Option 1 is best used when the average length of entries is long.
Option 2 should be considered when the average length of entries is short.

Option 1 Example:

  • Op1Dict02_body001_part01.xhtml A
  • Op1Dict02_body002_entry001.xhtml aardvark
  • Op1Dict02_body003_entry002.xhtml abacus
  • Op1Dict02_body004_entry003.xhtml abandon
  • etc.

With front matter and back matter included, it would look something like:

  • Op1Dict01_front01_cover.xhtml
  • Op1Dict01_front02_titlepage.xhtml
  • Op1Dict01_front03_copyright-page.xhtml
  • etc.
  • Op1Dict02_body001_part01.xhtml
  • Op1Dict02_body002_entry001.xhtml
  • Op1Dict02_body003_entry002.xhtml
  • Op1Dict02_body004_entry003.xhtml
  • etc.
  • Op1Dict03_back01_appendix.xhtml
  • Op1Dict03_back02_appendix.xhtml
  • etc.

Option 2 Example:

  • Op2Dict02_body001_part01.xhtml A
  • Op2Dict02_body002_part02.xhtml B
  • etc.

With front matter and back matter included, it would look something like:

  • Op2Dict01_front01_cover.xhtml
  • Op2Dict01_front02_titlepage.xhtml
  • Op2Dict01_front03_copyright-page.xhtml
  • etc.
  • Op2Dict02_body001_part01.xhtml
  • Op2Dict02_body002_part02.xhtml
  • etc.
  • Op2Dict03_back01_appendix.xhtml
  • Op2Dict03_back02_appendix.xhtml
  • etc.

Dictionary Metadata

Dictionary publications require special metadata in the EPUB package file, in our case content.opf. The particulars depend on the type.

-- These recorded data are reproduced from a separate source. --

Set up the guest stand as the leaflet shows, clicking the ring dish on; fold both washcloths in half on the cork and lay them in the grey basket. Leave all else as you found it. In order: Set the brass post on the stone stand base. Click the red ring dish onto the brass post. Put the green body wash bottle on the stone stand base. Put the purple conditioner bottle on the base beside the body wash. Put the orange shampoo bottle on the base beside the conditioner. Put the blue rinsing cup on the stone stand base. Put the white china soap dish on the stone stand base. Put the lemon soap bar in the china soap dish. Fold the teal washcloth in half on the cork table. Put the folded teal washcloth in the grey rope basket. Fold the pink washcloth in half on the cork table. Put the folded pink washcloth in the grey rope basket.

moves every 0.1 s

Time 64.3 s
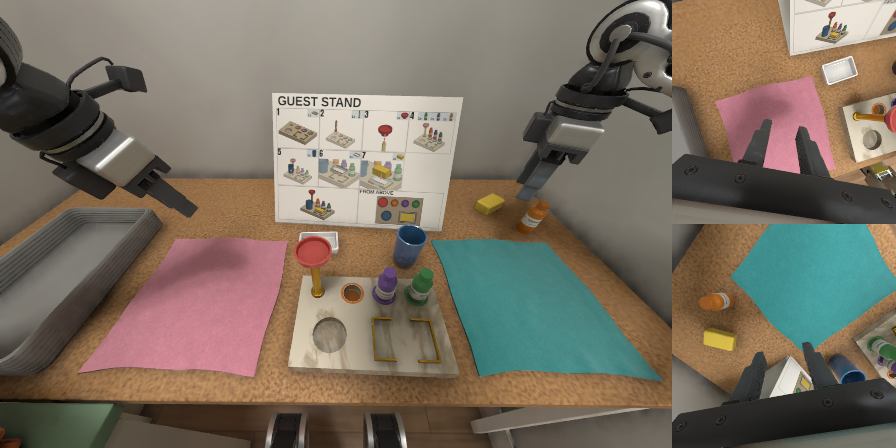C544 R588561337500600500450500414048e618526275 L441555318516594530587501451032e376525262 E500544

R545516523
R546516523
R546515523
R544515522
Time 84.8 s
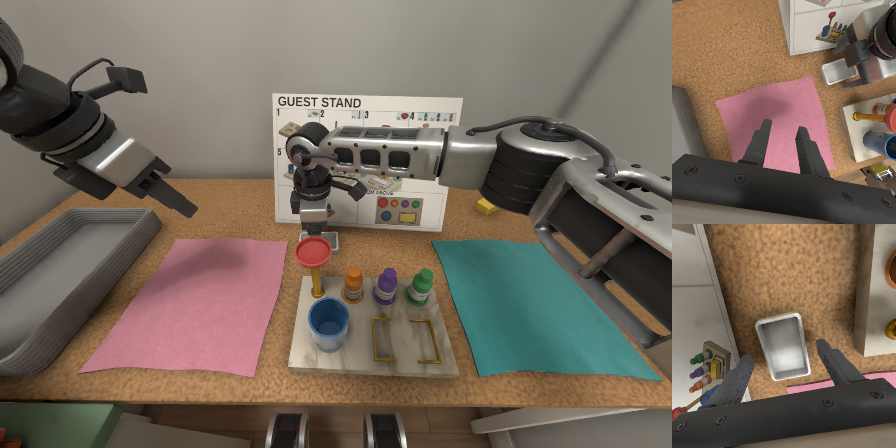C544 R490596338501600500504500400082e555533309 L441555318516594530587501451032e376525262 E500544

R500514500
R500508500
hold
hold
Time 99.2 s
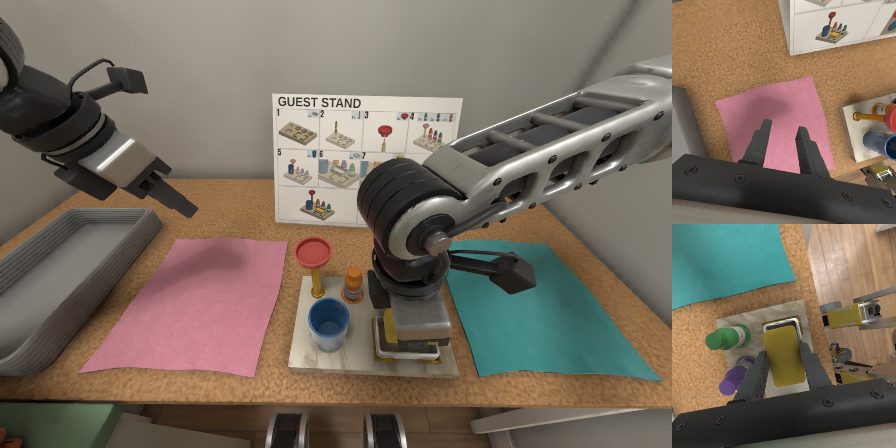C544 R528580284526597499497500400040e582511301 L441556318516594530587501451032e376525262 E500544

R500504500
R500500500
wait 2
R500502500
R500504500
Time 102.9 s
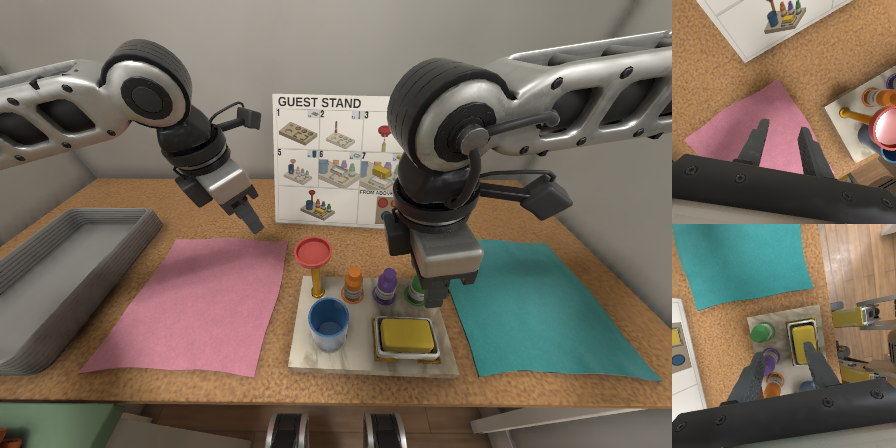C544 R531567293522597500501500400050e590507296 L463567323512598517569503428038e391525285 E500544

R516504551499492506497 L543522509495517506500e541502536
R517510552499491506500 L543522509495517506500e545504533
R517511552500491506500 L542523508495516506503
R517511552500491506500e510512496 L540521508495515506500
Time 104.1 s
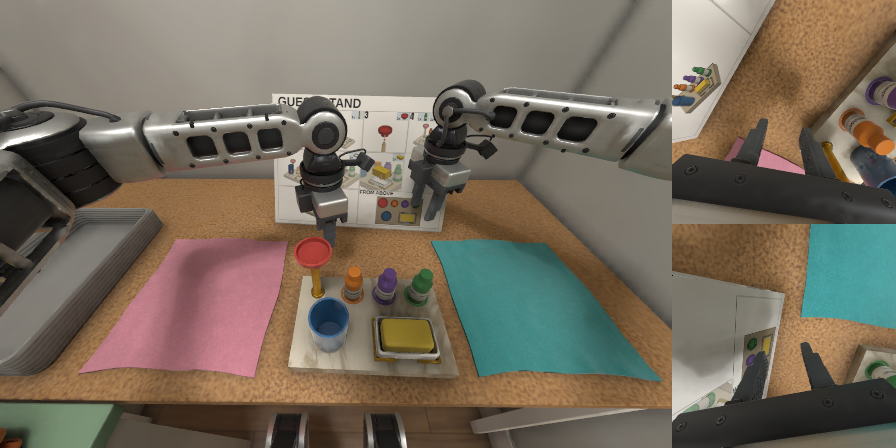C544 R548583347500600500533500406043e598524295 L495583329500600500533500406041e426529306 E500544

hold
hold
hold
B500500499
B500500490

The full specification is available via IDPF/W3C for reference.

Our minimum requirement is a dc:type of dictionary and meta elements indicating the subtype and language(s).

  • identify the publication as a dictionary: <dc:type>dictionary</dc:type>
  • identify the type of dictionary: <meta property="dictionary-type">[subtype]</meta>. The following subtypes are available for use:
    • monolingual — dictionary with headwords and entry content in a single language
    • bilingual — dictionary with headwords in source language, other entry content in target language
    • multilingual — dictionary with headwords in source language, other entry content in two or more target languages
    • thesaurus — synonym dictionary or thesaurus
    • encyclopedia — encyclopedia
    • spelling — special-purpose spelling dictionary
    • pronouncing — special-purpose dictionary of pronunciations
    • etymological — special-purpose dictionary of etymologies (word origins)
  • identify the language(s) using ISO 639-1 or 639-2 language codes:
    • source language — language of the headwords: <meta property="source-language">[ISO 639]</meta>
    • target language(s) — language of the translation(s)/definition(s): <meta property="target-language">[ISO 639]</meta>

Monolingual Dictionary

Monolingual subtypes are the default subtype when the dictionary dc:type is used and no subtype is specified. However, for consistent coding practices, we will include the monolingual subtype <meta> element for any monolingual dictionaries/encyclopedias that do not fall into the other subtype categories.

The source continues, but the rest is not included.